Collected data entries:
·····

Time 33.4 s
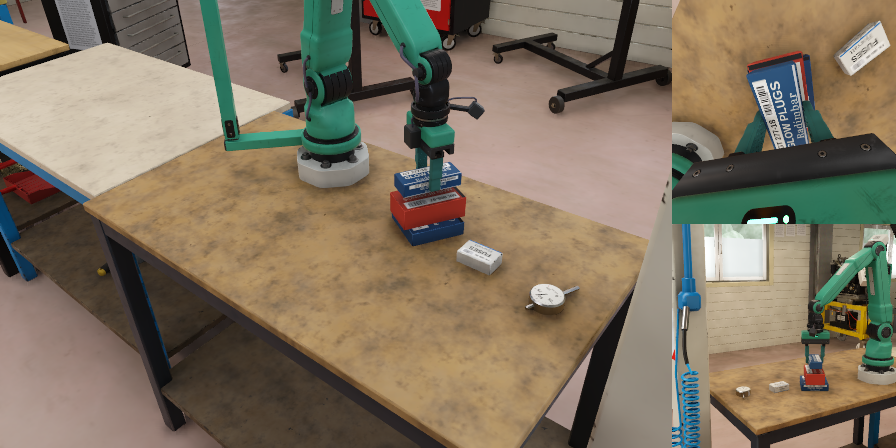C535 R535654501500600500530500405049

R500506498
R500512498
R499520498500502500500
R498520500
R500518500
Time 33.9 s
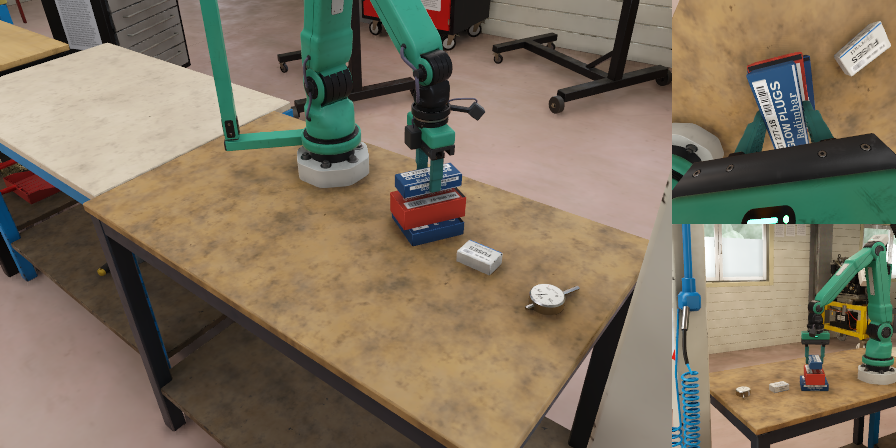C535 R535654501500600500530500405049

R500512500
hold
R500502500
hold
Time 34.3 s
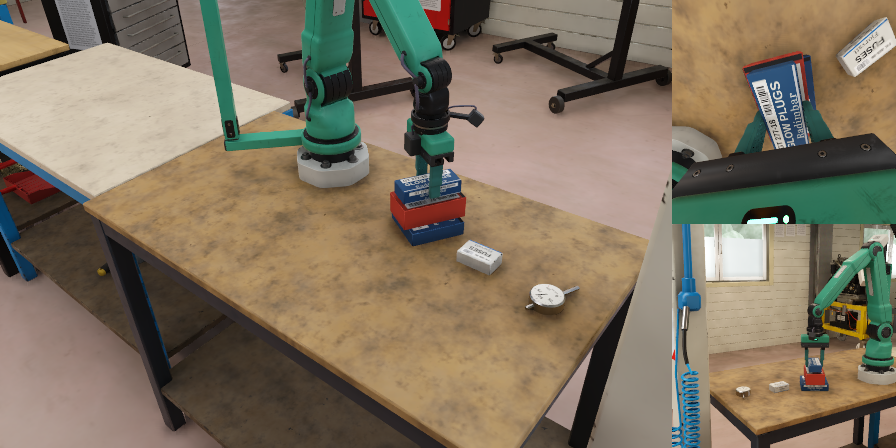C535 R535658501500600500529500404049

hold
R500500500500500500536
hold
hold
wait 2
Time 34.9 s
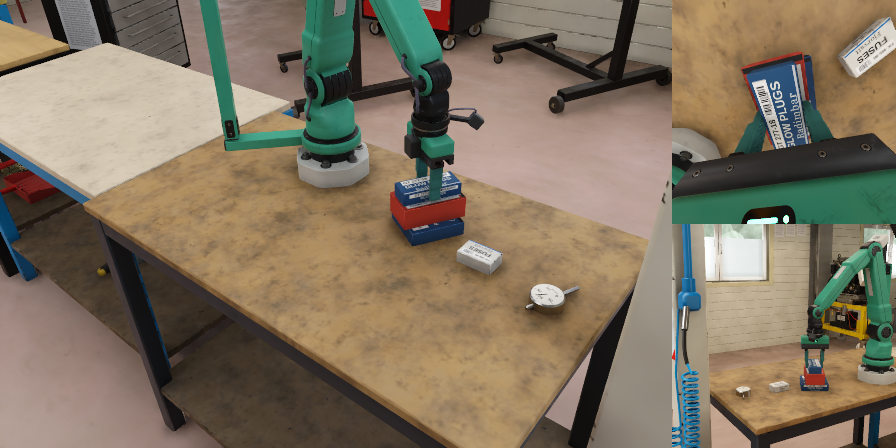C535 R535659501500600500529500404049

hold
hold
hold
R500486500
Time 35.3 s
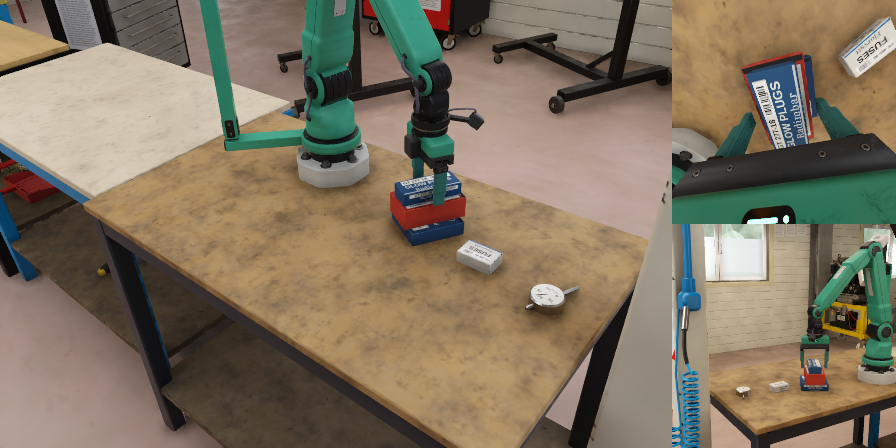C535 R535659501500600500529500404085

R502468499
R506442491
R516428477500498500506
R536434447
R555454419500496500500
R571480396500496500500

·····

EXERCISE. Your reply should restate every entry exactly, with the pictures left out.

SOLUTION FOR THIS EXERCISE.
Time 33.4 s
C535 R535654501500600500530500405049

R500506498
R500512498
R499520498500502500500
R498520500
R500518500
Time 33.9 s
C535 R535654501500600500530500405049

R500512500
hold
R500502500
hold
Time 34.3 s
C535 R535658501500600500529500404049

hold
R500500500500500500536
hold
hold
wait 2
Time 34.9 s
C535 R535659501500600500529500404049

hold
hold
hold
R500486500
Time 35.3 s
C535 R535659501500600500529500404085

R502468499
R506442491
R516428477500498500506
R536434447
R555454419500496500500
R571480396500496500500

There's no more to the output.